I felt my excitement building as we arrived at Jenbach train station in the Zillertal region of Austria – a long held and much cherished dream was about to come true.
Childhood memories of steam trains, trundling through the open countryside have always held a romantic notion for me. Now there before me glistening in the mid-afternoon sunshine was the Zillertalbahn Steam Railway. A swish of steam surging through the pistons and a gush of smoke billowing from the ancient chimney funnel held my undivided attention.
I studied the two engine drivers, fascinated by their duties. Their faces were blackened by the smoke and streaked by the sweat from their brow as the fires they stoked blasted out heat as their reward. How I wished I could be up there on the footplates with them, but it was enough for me to hop aboard and enjoy a journey on the steam railway.

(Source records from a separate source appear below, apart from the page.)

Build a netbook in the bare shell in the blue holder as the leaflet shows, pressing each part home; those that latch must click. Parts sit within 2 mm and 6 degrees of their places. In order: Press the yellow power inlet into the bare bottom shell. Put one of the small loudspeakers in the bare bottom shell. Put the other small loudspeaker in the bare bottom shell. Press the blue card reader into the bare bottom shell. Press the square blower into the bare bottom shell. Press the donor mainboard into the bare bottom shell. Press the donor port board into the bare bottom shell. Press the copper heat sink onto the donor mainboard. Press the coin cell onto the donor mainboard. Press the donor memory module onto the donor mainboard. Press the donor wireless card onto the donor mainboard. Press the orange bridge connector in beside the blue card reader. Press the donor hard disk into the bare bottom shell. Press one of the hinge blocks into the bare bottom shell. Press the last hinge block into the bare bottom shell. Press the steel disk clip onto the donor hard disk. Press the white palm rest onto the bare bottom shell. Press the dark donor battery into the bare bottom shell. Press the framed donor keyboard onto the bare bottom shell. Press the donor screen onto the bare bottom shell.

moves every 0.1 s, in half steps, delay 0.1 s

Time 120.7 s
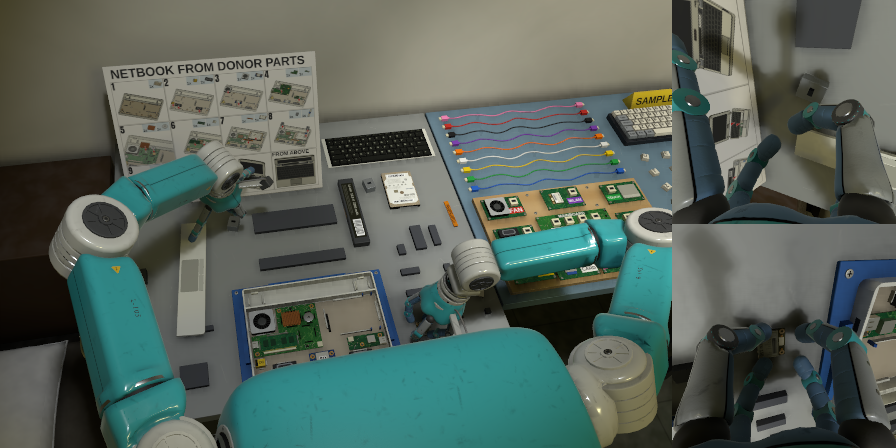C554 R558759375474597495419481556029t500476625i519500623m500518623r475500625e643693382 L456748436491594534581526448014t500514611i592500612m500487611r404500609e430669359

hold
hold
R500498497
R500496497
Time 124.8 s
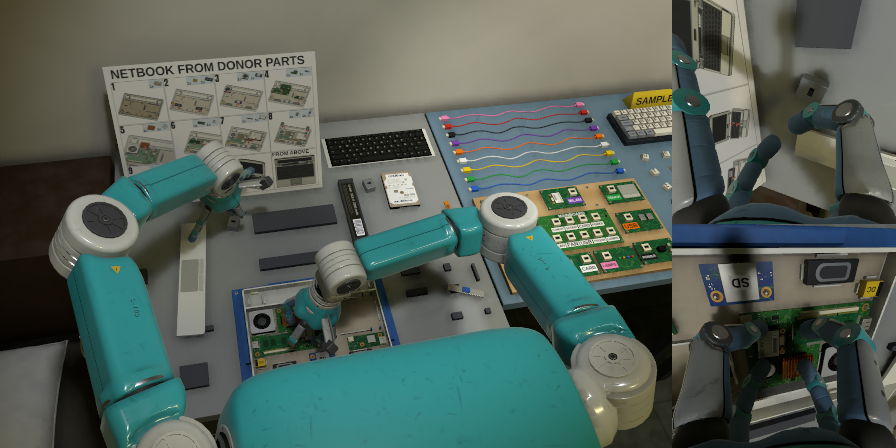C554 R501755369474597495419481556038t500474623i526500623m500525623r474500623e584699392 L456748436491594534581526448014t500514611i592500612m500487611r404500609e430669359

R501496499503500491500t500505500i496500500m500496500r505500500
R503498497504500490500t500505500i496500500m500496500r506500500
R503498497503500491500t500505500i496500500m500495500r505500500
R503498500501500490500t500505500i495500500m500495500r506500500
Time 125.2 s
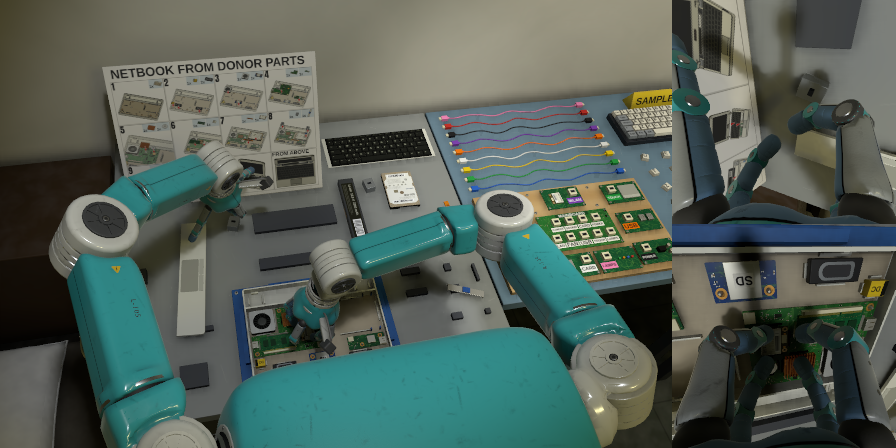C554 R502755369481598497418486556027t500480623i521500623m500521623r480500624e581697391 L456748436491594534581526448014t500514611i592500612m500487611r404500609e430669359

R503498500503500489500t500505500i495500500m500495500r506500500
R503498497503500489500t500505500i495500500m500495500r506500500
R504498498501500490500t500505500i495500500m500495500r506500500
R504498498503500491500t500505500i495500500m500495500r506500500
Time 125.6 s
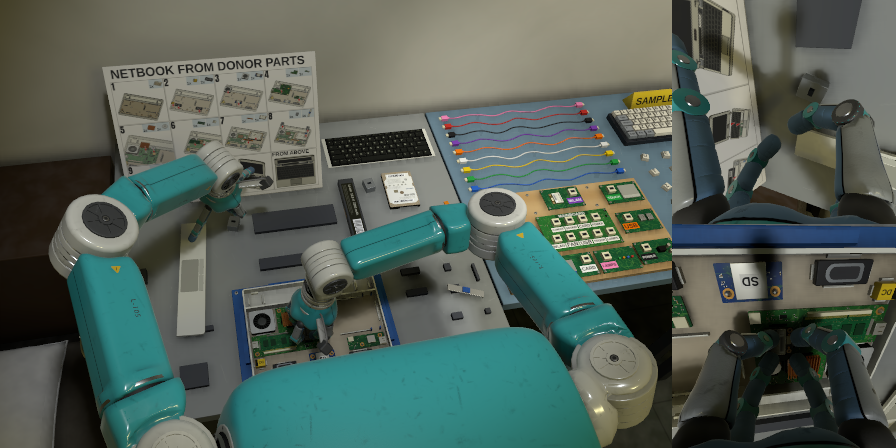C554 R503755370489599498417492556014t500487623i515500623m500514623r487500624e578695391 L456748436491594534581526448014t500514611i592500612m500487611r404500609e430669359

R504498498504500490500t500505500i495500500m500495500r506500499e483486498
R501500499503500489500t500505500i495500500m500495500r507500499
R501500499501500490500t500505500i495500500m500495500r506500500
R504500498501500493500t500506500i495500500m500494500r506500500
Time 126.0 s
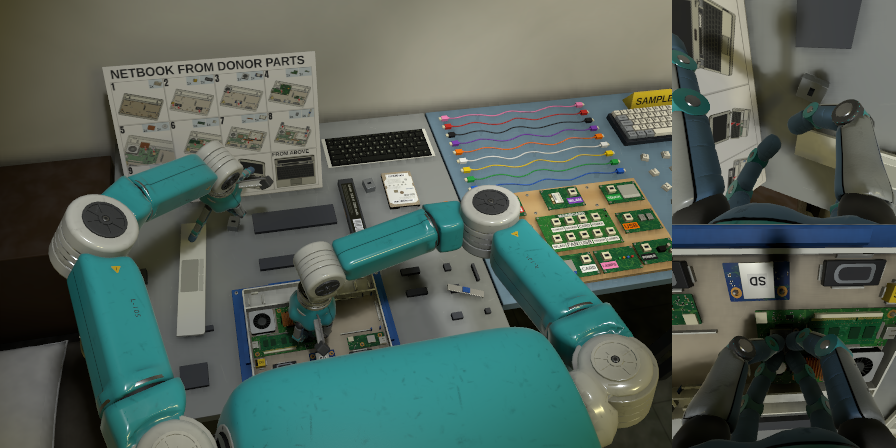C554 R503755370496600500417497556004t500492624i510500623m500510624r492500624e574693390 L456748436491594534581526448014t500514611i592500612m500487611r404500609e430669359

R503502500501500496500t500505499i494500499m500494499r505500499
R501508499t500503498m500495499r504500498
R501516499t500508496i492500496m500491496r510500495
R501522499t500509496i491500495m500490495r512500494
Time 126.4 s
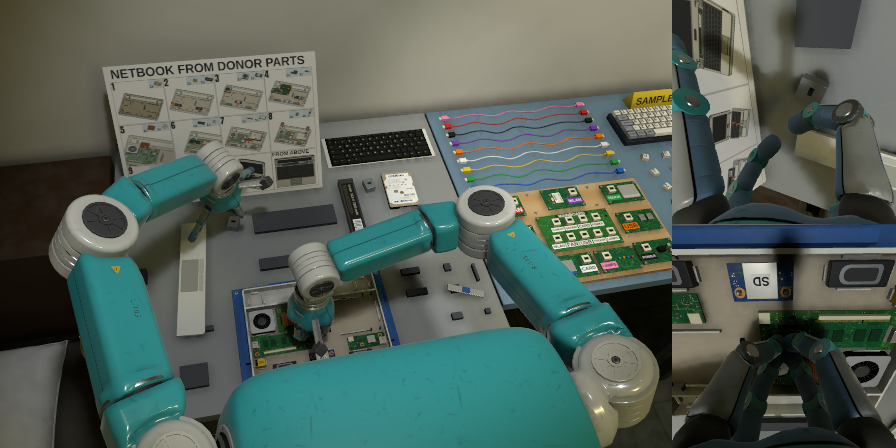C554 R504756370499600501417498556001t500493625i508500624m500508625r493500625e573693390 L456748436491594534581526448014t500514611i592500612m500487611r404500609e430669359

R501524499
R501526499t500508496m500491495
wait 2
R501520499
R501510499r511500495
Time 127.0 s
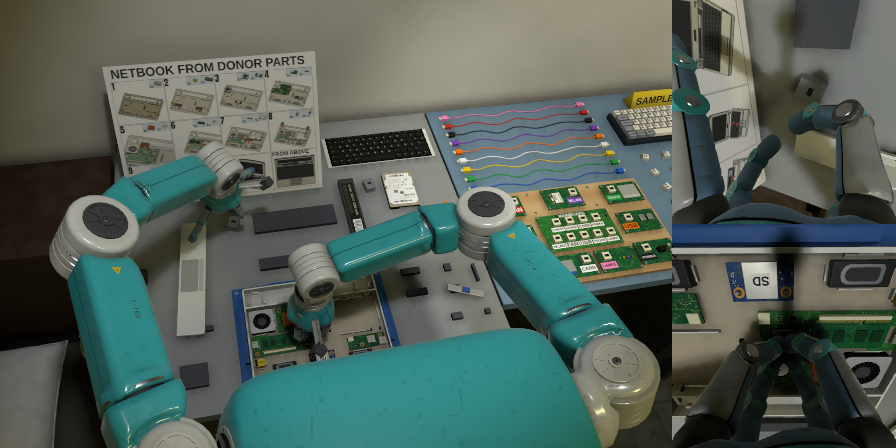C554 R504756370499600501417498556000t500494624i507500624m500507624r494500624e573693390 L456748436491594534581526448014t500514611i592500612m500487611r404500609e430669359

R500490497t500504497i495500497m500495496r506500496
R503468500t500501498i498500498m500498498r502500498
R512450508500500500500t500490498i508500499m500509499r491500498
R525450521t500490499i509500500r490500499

Setting forth from Jenbach there was a clunk, a toot, and a chug-chug-chug-hiss as we slowly and noisily made our way along the valley floor to Mayrhofen.
On first boarding the train we’d toyed with where we should sit. The train’s compartments were each appealing for different reasons – a sense of style, nostalgia, or for a certain quirkiness. However two stood out, the crystal wagon – a bar encrusted with Swarovski crystals and the open-topped carriage.
Climbing first into the crystal wagon we marvelled at the windows, ceilings, bar counter, doors and crystal ornaments. Some 62,000 Swarovski crystals had been used to give the carriage a certain ‘wow’ factor, with some even shaped like the mountains that surrounded us. It could have been tacky, but it was a fitting environment in which to start the journey with a prosecco and a Zillertal beer.
That the world famous Austrian crystal maker had provided such a carriage was a surprise at first, but that it was the most sophisticated on the train was not.
As we moved to the open-topped carriage the train cut a steady path through the Zillertal valley and we stopped at an array of quaint train stations including Strass, Fugen, Uderns and Zell am Ziller each with the same alpine construction but nonetheless special. I never tired of seeing wooden houses with window boxes overflowing with delicate alpine flowers, towns where colourful church spires punctured the sky with needle-sharp accuracy, and station masters stepping out of their office at each stop to welcome our arrival.
In between the towns too, the views were enthralling. On either side of the track majestic mountains caused us to swivel constantly to take in their beauty while cows in meadows munched their way through the landscape and farmers tilled the vast fields. We were also accompanied on the journey by gurgling glacial rivers, their clear water rushing alongside us we chugged through the countryside, giving life to this fertile green valley.
In certain areas roads ran very close to the tracks and we could see how the train was central to each community. Sitting in the open-topped carriage we saw locals and tourists alike enjoying the great outdoors – cycling, jogging and walking or just sitting and taking in the views. And they gave us a cheery wave as we merrily steamed on our way.
Sitting on the wooden seats in the open-topped carriage, we were a little surprised to find the smoke from the engine billowing back towards us and depositing little specks of soot on us, but we reminded ourselves – this was a steam train, getting just a little dirty was all part of the experience. And then we’d watch as the alpine architecture too was swathed in the smoke from the ancient engine only to reappear seconds later in all their glory.
As the train pulled into Mayrhofen, I felt exhilarated – a childhood dream of steam fulfilled with unforgettable scenery along the way. The journey had taken two hours on the steam railway while a 21st century diesel train would get you there in under an hour. But why rush? You need time to take in the might of the Zillertal’s landscape.
The Zillertalbahn Stream Railway runs twice a day from April to October and costs €12 per person (June 2011).